Manuscript ID MARINEDRUGS-2613638, entitled "Alcalase-Assisted Mytilus edulis Hydrolysate Prevents Dexamethasone-Induced Muscle Atrophy In Vitro," is, in my opinion, a well-prepared and presented scientific work. It presents the potential of AMH in the recovery from muscle atrophy. I believe that the content of the manuscript corresponds to the profile of the journal MARINEDRUGS. The manuscript is written in the correct language, properly organized, and divided into chapters. The background was properly defined by the authors. The purpose and scope of the research are clearly stated. The authors used appropriate statistical tools to show the significance of differences between the analyzed variables. In my opinion, the manuscript requires a corrections and additions.

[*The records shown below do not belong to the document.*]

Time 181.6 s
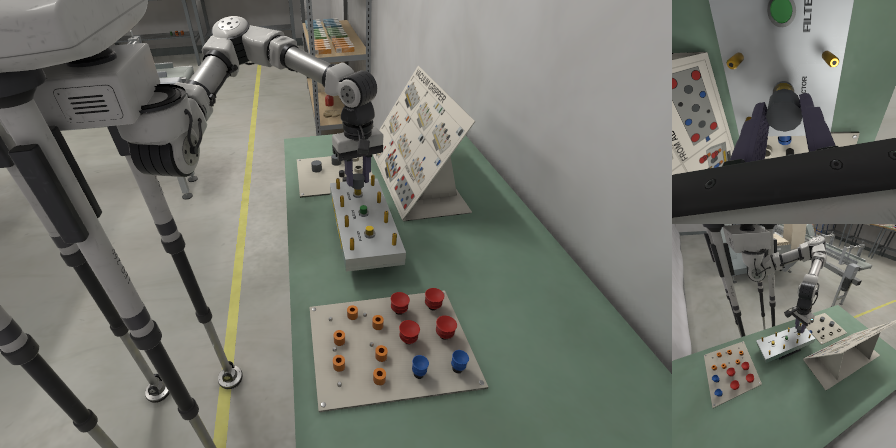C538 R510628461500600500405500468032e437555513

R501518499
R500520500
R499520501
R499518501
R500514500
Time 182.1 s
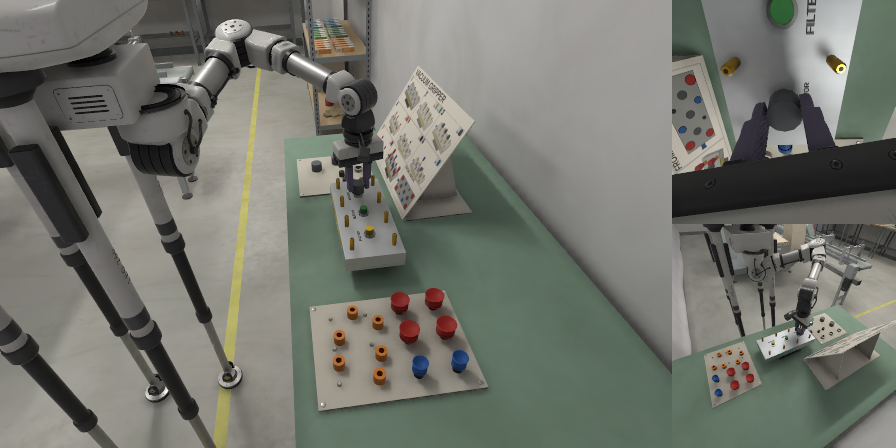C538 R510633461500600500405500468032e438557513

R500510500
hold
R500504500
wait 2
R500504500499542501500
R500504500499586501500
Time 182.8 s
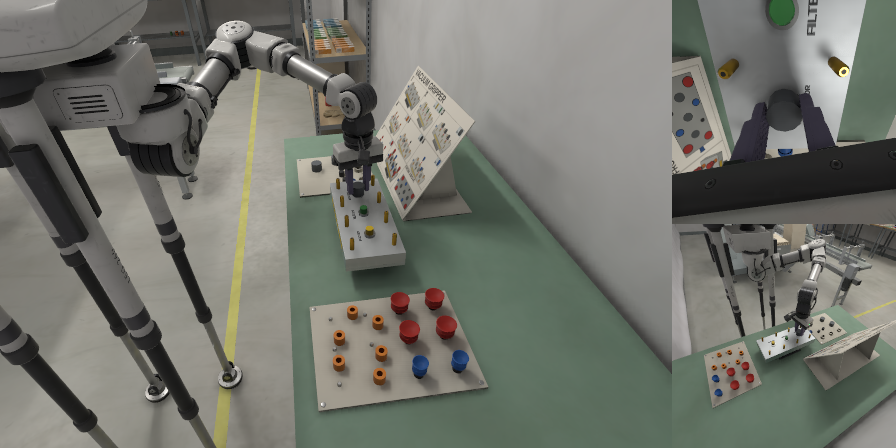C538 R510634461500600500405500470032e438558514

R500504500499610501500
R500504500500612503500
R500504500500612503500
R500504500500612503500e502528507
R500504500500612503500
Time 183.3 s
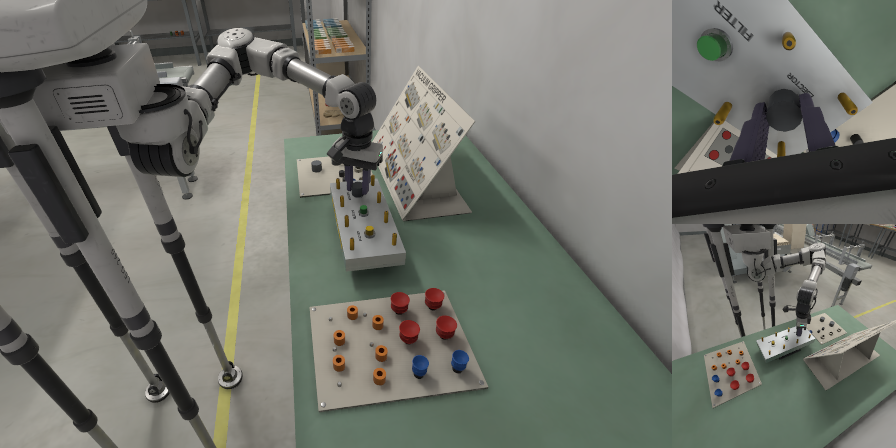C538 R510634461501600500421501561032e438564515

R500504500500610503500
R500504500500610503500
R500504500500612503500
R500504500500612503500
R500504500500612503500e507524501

My critical remarks below:

1. Introduction needs to be separated into four distinct paragraphs, 1st paragraph: problem statement, 2nd: current solution and limitation, 3rd: proposed solution and 4th: aims and objectives of this research paper.

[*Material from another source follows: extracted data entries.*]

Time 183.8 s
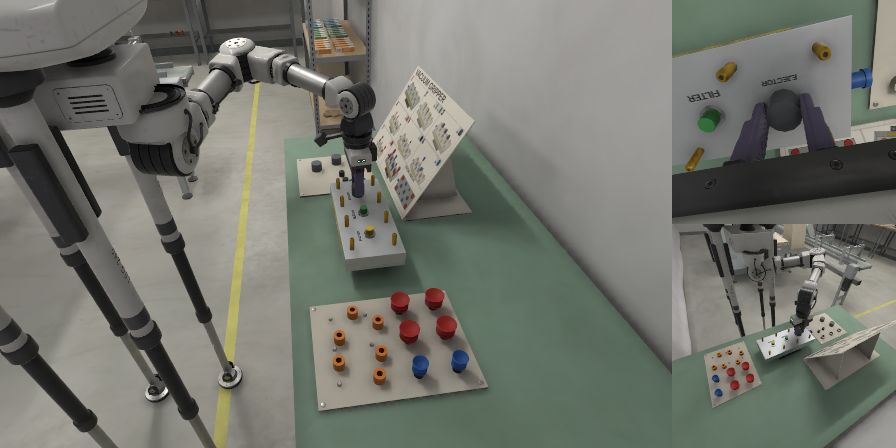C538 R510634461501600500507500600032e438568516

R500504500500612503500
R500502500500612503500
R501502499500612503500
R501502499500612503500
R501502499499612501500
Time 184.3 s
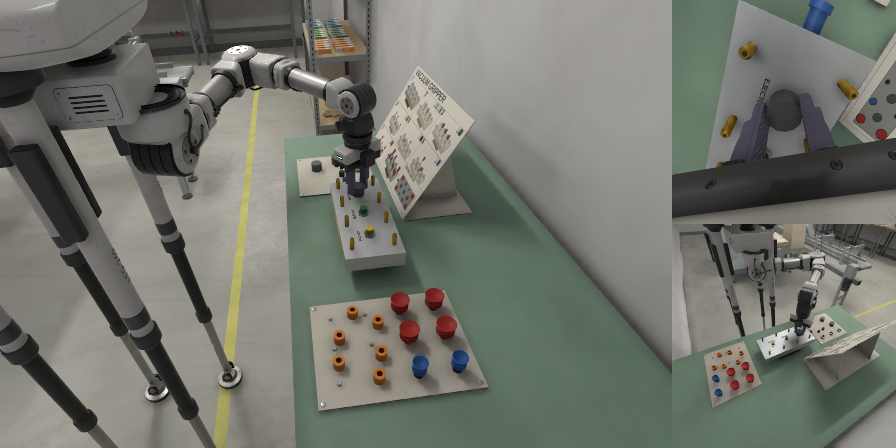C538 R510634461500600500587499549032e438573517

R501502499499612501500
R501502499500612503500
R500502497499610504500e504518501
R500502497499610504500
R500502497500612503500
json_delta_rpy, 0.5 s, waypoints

2. If authors can make more comparisons with other works, it will help readers have a comprehensive understanding of the work. It would be better if authors summarized recently related works and made comparisons. For example, authors can compare the muscle atrophy in vitro with different hydrolysates in a table.

3. The authors should briefly comment on the disadvantages of the studied systems. One whole paragraph should be added to let readers get a better insight into the subject.

4. The entire manuscript needs to be formatted according to the journal guidelines. There are several spacing and other errors, which need to be corrected.